En outre, le demandeur à l’incident ne fait pas valoir de motifs justifiant la nouvelle désignation d’un expert, dès lors que la demande formulée par le demandeur à l’incident de voir confier à l’expert la mission de comptes entre les parties faisait déjà partie de la mission de l’expert désigné en 2019 et que l’expert a d’ailleurs conclu sur ce point dans son rapport d’expertise en indiquant dans ses conclusions que « le trop payé par l’ASL à la société MOSAIC est estimé à 2.000.000 euros ».

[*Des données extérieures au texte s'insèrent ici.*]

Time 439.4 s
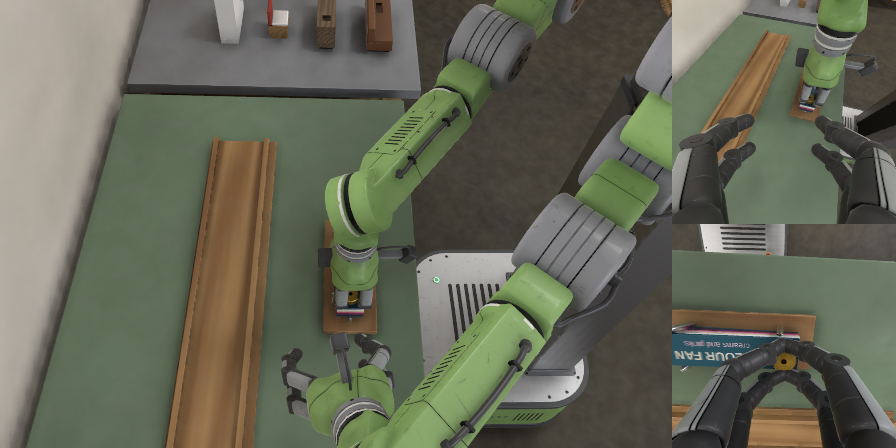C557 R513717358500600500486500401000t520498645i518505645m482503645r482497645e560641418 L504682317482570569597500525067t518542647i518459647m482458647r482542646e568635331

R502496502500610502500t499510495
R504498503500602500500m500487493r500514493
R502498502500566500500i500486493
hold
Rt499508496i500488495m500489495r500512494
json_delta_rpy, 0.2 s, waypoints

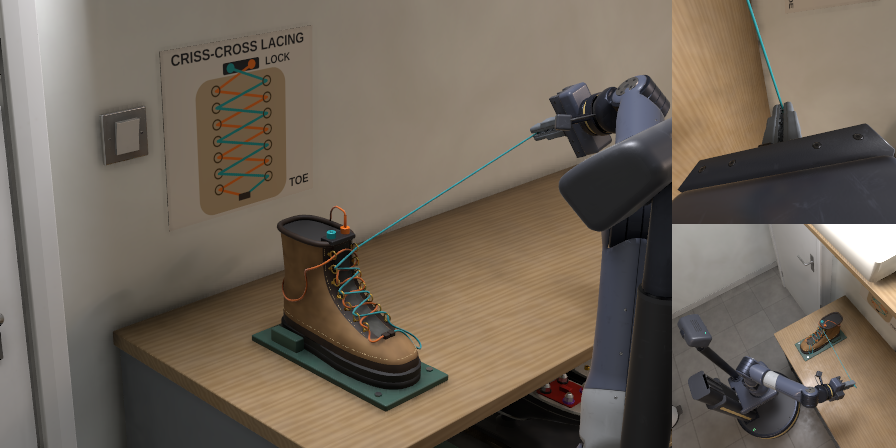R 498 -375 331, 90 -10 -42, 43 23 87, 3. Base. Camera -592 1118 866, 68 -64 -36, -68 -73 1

Enfin, le seul fait que la société MOSAIC LPB et son liquidateur n’aient pu participer aux opérations n’est pas un motif suffisant pour solliciter la tenue d’une nouvelle expertise, le rapport d’expertise pouvant tout de même être pris en compte dès lors qu’il est soumis à leur discussion et corroboré par d’autres éléments de preuve.
Aussi, l’A.S.L est à même de débattre des pièces adverses qui sont produites, de verser les factures, ainsi qu’elle l’a fait dans son assignation. Elle pourra produire aux débats toutes pièces utiles pour solliciter du juge la fixation de sa créance au passif de la liquidation.
Ces motifs conduisent à rejeter la demande d’expertise formée par l’A.S.L .
2. Sur les autres demandes
Les circonstances de l’espèce ne justifient pas l’allocation d’une indemnité au titre de l’article 700 du code de procédure civile.
PAR CES MOTIFS
Le juge de la mise en état,
Statuant par mise à disposition des parties par le greffe, par ordonnance contradictoire et en premier ressort ;
REJETTE la demande d’expertise formée par l’A.S.L association syndicale libre [Adresse 4] ;
REJETTE la demande de condamnation sur le fondement de l’article 700 du code de procédure civile ;
RENVOIE l’affaire à l’audience de mise en état du 2 décembre 2025 à 09h30 pour conclusions récapitulatives en défense,
RESERVE les dépens.
signée par Juline LAVELOT, Vice-Présidente, chargée de la mise en état, et par Florence GIRARDOT, Greffier présent lors du prononcé.